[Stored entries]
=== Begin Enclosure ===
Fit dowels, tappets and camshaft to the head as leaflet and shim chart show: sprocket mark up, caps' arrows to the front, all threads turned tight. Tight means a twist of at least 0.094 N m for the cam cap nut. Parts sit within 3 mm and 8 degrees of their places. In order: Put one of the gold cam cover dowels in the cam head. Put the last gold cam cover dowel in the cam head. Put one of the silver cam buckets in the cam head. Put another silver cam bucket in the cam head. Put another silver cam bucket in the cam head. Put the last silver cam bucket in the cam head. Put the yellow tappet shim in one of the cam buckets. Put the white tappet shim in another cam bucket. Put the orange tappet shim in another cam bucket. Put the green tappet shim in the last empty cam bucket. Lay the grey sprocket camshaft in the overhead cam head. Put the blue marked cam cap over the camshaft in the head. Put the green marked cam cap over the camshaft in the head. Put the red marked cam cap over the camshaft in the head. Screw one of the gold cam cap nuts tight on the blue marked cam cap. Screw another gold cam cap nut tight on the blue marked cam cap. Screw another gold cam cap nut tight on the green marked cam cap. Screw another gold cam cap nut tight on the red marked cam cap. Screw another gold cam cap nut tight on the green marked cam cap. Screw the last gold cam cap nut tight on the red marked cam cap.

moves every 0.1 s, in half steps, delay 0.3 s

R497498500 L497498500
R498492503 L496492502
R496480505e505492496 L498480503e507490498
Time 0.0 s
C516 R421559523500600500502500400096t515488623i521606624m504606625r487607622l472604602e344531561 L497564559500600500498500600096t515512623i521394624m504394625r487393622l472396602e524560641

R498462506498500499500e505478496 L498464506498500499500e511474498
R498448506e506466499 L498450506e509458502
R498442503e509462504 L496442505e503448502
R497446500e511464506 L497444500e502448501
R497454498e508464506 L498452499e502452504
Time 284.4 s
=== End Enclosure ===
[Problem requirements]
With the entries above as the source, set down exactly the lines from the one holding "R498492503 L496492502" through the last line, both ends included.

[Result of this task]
R498492503 L496492502
R496480505e505492496 L498480503e507490498
Time 0.0 s
C516 R421559523500600500502500400096t515488623i521606624m504606625r487607622l472604602e344531561 L497564559500600500498500600096t515512623i521394624m504394625r487393622l472396602e524560641

R498462506498500499500e505478496 L498464506498500499500e511474498
R498448506e506466499 L498450506e509458502
R498442503e509462504 L496442505e503448502
R497446500e511464506 L497444500e502448501
R497454498e508464506 L498452499e502452504
Time 284.4 s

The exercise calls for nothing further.